C:\ngsolve-netgen\build-CUDA\ngsolve\ngscuda>“C:\Programs\NVIDIA_CUDA\13_3/bin\nvcc.exe” --use-local-env -ccbin “C:\Program Files\Microsoft Visual Studio\2022\Community\VC\Tools\MSVC\14.42.34433\bin\HostX64\x64” -x cu -rdc=true -I"C:\ngsolve-netgen\src\ngscuda" -I"C:\ngsolve-netgen\src\solve" -I"C:\ngsolve-netgen\src\parallel" -I"C:\ngsolve-netgen\src\multigrid" -I"C:\ngsolve-netgen\src\bem" -I"C:\ngsolve-netgen\src\comp" -I"C:\ngsolve-netgen\src\linalg" -I"C:\ngsolve-netgen\src\fem" -I"C:\ngsolve-netgen\src\basiclinalg" -I"C:\ngsolve-netgen\src\ngstd" -I"C:\ngsolve-netgen\src\include" -I"C:\ngsolve-netgen\build-CUDA\ngsolve" -IC:\python313\Include -I"C:\install-CUDA\include\include" -I"C:\install-CUDA\include" -IC:\Programs\NVIDIA_CUDA\13_3\include -IC:\Programs\NVIDIA_CUDA\13_3\include\cccl -I"C:\Program Files (x86)\Intel\oneAPI\mkl\2024.0\include" -IC:\Programs\NVIDIA_CUDA\13_3\include --keep-dir ngscudalib\x64\RelWithDebInfo -maxrregcount=0 --machine 64 --compile -cudart static -std=c++17 --expt-relaxed-constexpr --extended-lambda --diag-suppress=611 --diag-suppress=20011 --diag-suppress=20012 --diag-suppress=20013 --diag-suppress=20014 --diag-suppress=20015 -rdc=true /bigobj /arch:AVX512 /std:c++17 /wd4068 -Xcompiler=“/EHsc -Zi -Ob1” -D_WINDOWS -DNDEBUG -DMAX_SYS_DIM=3 -DNGS_EXPORTS -DCUDA -DNETGEN_PYTHON -DNG_PYTHON -DPYBIND11_SIMPLE_GIL_MANAGEMENT -D_WIN32_WINNT=0x1000 -DWNT -DWNT_WINDOW -DNOMINMAX -DMSVC_EXPRESS -D_CRT_SECURE_NO_WARNINGS -DHAVE_STRUCT_TIMESPEC -DWIN32 -DHAVE_NETGEN_SOURCES -DUSE_TIMEOFDAY -DTCL -DLAPACK -DUSE_PARDISO -DNGS_PYTHON -DUSE_UMFPACK -D"CMAKE_INTDIR="RelWithDebInfo"" -Dngscudalib_EXPORTS -D_WINDLL -D_MBCS -DWIN32 -D_WINDOWS -DNDEBUG -DMAX_SYS_DIM=3 -DNGS_EXPORTS -DCUDA -DNETGEN_PYTHON -DNG_PYTHON -DPYBIND11_SIMPLE_GIL_MANAGEMENT -D_WIN32_WINNT=0x1000-DWNT -DWNT_WINDOW -DNOMINMAX -DMSVC_EXPRESS -D_CRT_SECURE_NO_WARNINGS -DHAVE_STRUCT_TIMESPEC -DHAVE_NETGEN_SOURCES -DUSE_TIMEOFDAY -DTCL -DLAPACK -DUSE_PARDISO -DNGS_PYTHON -DUSE_UMFPACK -D"CMAKE_INTDIR="RelWithDebInfo"" -Dngscudalib_EXPORTS -Xcompiler “/EHsc /W1 /nologo /O2 /FS /Zi /MD /GR” -Xcompiler “/Fdngscudalib.dir\RelWithDebInfo\vc143.pdb” -o ngscudalib.dir\RelWithDebInfo\cuda_profiler.obj “C:\ngsolve-netgen\src\ngscuda\cuda_profiler.cu”

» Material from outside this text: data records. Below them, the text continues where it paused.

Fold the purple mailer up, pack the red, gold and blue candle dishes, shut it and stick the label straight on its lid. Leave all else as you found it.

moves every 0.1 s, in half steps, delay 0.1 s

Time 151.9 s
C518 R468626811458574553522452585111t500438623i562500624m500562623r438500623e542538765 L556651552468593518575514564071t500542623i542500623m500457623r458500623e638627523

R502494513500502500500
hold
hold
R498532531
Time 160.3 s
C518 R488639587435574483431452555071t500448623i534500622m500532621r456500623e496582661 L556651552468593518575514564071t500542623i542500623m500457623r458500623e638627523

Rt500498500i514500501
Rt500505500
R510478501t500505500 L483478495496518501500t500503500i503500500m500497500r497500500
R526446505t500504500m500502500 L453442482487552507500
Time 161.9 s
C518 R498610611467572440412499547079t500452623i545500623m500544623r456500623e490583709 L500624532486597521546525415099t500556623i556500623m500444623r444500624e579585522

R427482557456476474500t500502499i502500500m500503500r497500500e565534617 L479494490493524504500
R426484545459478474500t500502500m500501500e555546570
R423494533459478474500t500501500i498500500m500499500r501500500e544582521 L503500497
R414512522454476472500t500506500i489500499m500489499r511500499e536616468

nvcc fatal : A single input file is required for a non-link phase when an outputfile is specified

Can someone share correct way to compile with CUDA on Windows?

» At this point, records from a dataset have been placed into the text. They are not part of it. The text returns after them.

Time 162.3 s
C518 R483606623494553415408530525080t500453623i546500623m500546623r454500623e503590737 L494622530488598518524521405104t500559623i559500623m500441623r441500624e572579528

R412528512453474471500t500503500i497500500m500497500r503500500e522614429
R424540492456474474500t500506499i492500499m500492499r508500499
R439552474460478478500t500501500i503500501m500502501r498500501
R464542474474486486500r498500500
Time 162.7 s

I probably found the cause of a problem in cmake file and created issue https://github.com/NGSolve/ngsolve/issues/90

Hi QB256,

super, thank you for diving into that. Can you confirm that ngscuda then also works on Windows?

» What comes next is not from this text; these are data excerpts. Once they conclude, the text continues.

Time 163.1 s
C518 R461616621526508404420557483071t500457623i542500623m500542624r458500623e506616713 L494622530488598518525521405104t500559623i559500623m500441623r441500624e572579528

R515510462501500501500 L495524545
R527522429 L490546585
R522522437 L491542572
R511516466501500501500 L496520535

Our CMake expert will then incorporate your fix,

best, Joachim

Problem is actually more complicated. It will need to touch code. nvcc on windows has problem with all header files there will be probably need to add #ifndef CUDACC to prevent nvcc to try to compile code not intended to be compiled in CUDA environment.

Now I have no time to investigate such deep problem.